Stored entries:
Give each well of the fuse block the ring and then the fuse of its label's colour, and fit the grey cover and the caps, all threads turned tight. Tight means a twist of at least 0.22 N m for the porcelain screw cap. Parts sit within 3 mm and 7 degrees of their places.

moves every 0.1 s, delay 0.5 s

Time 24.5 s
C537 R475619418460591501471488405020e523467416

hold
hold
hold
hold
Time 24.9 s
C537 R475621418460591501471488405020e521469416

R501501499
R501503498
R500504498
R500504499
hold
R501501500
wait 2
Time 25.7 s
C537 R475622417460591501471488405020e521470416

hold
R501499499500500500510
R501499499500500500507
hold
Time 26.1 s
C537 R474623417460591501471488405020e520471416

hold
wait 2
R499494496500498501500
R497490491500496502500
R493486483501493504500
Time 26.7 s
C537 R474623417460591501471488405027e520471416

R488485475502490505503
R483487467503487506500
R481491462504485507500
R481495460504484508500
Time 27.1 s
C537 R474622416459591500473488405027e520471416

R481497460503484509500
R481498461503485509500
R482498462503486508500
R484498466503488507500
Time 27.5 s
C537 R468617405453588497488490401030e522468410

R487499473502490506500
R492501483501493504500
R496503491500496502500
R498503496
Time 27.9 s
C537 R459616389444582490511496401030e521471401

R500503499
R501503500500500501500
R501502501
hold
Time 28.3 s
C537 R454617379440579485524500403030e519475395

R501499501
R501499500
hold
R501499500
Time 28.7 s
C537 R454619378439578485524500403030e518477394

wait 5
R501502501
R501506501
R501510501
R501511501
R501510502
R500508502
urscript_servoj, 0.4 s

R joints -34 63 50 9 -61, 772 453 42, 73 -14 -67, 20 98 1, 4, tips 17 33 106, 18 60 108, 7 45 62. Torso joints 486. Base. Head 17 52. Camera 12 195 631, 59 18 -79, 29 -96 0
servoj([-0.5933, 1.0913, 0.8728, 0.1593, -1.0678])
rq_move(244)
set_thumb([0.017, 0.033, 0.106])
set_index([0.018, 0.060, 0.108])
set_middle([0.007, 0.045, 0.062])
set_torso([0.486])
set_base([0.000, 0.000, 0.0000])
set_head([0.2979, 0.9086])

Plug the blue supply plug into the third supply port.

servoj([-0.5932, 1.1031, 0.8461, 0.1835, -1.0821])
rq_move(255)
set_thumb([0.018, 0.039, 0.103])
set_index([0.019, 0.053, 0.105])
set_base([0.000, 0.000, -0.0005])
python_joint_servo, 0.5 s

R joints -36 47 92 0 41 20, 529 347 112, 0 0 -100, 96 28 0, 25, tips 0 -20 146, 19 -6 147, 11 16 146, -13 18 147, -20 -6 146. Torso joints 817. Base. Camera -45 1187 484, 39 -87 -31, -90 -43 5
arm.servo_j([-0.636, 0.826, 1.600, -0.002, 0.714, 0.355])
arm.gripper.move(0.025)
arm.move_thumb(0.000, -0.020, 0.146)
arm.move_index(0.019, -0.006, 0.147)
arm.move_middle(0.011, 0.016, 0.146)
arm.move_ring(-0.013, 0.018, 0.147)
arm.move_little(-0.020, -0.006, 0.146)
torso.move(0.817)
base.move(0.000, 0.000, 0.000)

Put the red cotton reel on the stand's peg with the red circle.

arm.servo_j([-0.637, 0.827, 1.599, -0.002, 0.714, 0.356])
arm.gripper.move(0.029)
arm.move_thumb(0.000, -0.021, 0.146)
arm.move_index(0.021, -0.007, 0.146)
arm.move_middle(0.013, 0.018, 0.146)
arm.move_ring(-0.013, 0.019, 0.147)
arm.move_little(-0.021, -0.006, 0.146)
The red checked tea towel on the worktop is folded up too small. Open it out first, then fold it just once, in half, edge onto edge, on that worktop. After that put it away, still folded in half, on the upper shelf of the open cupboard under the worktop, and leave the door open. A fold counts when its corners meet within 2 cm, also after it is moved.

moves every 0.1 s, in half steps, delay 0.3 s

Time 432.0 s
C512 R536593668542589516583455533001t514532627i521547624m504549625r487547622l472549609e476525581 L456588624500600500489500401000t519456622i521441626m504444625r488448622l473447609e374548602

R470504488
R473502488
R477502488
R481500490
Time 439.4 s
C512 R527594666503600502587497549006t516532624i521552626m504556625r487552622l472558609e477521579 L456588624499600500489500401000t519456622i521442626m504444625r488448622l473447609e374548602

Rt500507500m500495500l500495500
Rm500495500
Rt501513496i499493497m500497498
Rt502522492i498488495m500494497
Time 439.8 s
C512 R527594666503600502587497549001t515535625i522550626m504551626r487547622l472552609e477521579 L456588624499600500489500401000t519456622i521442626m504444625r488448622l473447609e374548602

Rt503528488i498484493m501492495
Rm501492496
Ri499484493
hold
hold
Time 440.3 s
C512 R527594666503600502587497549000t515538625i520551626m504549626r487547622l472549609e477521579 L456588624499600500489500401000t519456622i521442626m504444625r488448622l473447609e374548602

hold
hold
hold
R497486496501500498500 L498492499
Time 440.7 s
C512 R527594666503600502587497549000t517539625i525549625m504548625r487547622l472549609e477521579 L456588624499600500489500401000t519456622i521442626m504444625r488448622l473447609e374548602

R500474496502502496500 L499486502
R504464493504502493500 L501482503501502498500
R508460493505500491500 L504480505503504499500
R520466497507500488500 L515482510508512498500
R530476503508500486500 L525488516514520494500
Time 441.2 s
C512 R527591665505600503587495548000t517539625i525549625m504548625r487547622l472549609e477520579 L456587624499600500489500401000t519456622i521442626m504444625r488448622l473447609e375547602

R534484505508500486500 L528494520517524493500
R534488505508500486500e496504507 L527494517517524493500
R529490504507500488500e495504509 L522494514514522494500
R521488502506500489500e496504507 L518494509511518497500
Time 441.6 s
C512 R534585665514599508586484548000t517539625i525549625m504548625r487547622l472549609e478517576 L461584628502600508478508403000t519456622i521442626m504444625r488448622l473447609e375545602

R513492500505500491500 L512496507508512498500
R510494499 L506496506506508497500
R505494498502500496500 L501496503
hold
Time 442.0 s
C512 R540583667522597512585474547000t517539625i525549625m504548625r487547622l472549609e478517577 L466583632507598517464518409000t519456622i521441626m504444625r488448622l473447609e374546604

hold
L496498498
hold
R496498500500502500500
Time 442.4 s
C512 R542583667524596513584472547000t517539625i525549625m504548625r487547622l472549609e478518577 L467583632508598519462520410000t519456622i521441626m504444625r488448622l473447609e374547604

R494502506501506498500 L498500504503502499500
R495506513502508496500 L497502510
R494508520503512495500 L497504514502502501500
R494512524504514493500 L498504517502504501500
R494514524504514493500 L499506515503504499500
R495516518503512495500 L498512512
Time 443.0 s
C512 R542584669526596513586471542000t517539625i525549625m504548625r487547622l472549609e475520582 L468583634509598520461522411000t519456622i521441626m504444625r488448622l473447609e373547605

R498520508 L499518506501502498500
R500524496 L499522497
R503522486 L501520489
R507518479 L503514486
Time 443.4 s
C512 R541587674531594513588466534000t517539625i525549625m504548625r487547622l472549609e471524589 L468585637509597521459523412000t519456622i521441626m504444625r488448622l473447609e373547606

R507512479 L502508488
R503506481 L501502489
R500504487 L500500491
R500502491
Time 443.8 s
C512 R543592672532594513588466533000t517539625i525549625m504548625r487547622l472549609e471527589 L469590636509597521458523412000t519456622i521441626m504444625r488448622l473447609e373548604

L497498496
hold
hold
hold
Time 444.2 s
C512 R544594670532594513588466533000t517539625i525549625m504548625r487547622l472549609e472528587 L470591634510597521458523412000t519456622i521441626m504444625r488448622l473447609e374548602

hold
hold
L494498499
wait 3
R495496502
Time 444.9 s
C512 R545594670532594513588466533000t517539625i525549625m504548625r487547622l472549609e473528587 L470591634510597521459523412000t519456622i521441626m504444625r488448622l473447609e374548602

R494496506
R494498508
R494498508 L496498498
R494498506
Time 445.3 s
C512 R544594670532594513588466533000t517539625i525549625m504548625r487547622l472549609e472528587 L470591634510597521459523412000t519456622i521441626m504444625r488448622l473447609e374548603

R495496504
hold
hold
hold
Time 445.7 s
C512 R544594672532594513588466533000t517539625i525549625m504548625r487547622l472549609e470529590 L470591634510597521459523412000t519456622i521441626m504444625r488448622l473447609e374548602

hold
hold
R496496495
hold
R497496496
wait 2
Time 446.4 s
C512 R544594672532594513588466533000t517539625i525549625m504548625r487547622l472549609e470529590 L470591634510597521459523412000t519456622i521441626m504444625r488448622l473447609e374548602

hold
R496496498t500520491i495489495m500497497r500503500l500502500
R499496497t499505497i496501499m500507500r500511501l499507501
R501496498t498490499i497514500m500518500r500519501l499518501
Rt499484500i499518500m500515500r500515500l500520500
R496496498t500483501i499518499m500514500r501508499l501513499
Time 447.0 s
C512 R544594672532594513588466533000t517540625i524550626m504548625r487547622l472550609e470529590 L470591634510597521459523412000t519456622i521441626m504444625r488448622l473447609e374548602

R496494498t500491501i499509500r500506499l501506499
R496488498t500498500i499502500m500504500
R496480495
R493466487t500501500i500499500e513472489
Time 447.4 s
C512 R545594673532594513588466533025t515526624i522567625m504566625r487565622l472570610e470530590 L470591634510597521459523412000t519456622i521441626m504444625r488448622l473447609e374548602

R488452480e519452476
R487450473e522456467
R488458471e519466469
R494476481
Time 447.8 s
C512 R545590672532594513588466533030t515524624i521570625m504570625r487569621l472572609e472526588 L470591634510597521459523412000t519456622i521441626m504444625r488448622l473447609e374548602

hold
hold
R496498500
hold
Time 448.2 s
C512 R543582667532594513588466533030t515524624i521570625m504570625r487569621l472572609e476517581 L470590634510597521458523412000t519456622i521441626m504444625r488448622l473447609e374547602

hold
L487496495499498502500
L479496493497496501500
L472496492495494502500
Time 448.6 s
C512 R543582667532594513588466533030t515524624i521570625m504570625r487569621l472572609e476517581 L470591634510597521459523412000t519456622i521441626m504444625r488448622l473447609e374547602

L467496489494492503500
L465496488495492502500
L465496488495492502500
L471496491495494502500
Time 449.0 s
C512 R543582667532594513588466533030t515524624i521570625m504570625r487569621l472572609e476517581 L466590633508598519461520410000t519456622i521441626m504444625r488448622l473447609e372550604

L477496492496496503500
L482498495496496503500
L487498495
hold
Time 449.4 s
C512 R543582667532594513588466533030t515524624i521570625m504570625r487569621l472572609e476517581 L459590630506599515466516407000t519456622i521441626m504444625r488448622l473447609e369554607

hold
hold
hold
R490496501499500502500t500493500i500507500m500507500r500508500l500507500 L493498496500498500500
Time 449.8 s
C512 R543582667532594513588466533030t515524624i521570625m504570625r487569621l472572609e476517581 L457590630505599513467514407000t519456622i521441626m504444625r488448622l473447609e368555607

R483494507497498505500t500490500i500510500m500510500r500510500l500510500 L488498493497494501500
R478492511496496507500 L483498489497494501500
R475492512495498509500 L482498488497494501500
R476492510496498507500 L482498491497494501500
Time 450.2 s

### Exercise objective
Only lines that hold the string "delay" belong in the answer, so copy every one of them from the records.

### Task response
moves every 0.1 s, delay 0.5 s
moves every 0.1 s, in half steps, delay 0.3 s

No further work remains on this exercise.